Больше никогда впоследствии он не увидел Генриха таким растерянным и испуганным. Юмор и гонор Генри не исчезли совсем, но сделались в этот вечер горьковатыми на вкус, как старый, скоптившийся, но не сгнивший персик в грустных горах Израиля…
— Понимаете, господин Лимонов, она теперь говорит мне, что я ей надоел. Что мой хуй ей надоел!
— Нашла новый хуй? — деловито осведомился специалист по любви и ее стихийным бедствиям.
— Нет! Я бы понял, если бы нашла… Нет, она мне заявила, что хочет быть свободной… Что ей только двадцать один год, и она желает поэкспериментировать, поебаться некоторое время с другими, что только мой хуй ей надоел…
— Бедняга, и вы пали жертвой времени и новых нравов, наступающих на пятки старым.
— Я сказал ей: «Хочешь Кристиана, Мари? Поебись с ним. Вы знаете Кристиана, Эдвард? Это мой друг.
Писатель не знал тогда Кристиана, но, чтобы вернуться скорее к Мари, живость которой начинала ему нравиться, сократил путь и соврал: «Да, конечно.»
— Марианна вильнула жопой, закусила губку и поглядела на меня… У нее бывает, Эдвард, такой уклончивый и одновременно похабный взгляд. «Нет, не хочу твоего Кристиана, хочу, кого я захочу!» Генрих фыркнул возмущенно и растерянно и забежал вперед, чтобы поглядеть на выражение лица писателя.
— Какая наглая! — восхитился писатель.

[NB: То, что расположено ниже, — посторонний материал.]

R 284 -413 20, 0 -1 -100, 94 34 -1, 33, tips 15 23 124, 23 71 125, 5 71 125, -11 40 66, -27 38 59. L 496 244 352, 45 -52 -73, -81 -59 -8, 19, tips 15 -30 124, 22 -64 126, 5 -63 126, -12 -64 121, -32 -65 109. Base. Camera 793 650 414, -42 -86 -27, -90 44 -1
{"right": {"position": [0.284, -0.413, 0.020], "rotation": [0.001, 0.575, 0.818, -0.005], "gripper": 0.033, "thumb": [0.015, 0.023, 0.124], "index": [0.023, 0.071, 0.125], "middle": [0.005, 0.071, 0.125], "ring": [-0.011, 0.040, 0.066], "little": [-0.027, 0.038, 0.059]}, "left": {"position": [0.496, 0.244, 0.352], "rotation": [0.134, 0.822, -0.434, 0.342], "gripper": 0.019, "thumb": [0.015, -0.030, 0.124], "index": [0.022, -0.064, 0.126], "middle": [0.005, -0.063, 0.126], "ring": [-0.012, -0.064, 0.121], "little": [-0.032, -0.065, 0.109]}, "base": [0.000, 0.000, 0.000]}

Они уже шли по рю дез'Экуфф.
— Я тогда спросил ее: «Мари, может быть, ты хочешь, чтобы мы поебались втроем? Ты, я и еще мальчик? Она облизнулась и сказала, что «может быть». Она еще, мол, не знает, она подумает. Ах, какие у нее ляжки… Где я еще найду такие? — закончил Генрих нервным вопросом.
Собачонка консьержки, очевидно, не любящая голоса несчастных в любви, звонко залаяла, и писатель подумал почему-то, что у него с собачонкой консьержки одинакового тембра голоса.
Генрих выспался на диване (все же попытавшись перед сном еще раз дозвониться возлюбленной с неповторимыми ляжками) и утром послушно ушел, помня замечание строгого Лимонова о том, что по утрам он работает. На ночь, сказал писатель, Генрих может даже привести женщину, если хочет. По утрам же, пожалуйста, Генрих, исчезайте, куда хотите. Он не появлялся несколько дней, потом привел женщину. Только утром, поглощая кофе с рано проснувшимся Генрихом и круглопопой девицей с круглым лицом и закусанными вспухшими губами (позже выяснилось, что губы у нее такие всегда), писатель выяснил, что круглопопая и есть Марианна. Писатель философски подумал о том, что у него круглопопая не вызвала бы всех тех чувств, которые она вызывает в Генрихе. И той бури страстей, какую она вызвала в жене Генриха, пришедшей к отцу Марианны и устроившей скандал, закончившийся истошными криками и взаимными попытками столкнуть противника с лестницы. «Ваша дочь блядь! Она отняла у моих детей отца!» — кричала Майя.
Марианна как Марианна, не прочь поебаться, но коровий взгляд и неспешные повадки разочаровывают. Писатель предпочитал более взрывчатых женщин…
Генрих исчез на некоторое время и появился опять уже в качестве соседа. Весной ему досталась индийская гробница в цементной щели на острове Святого Людовика.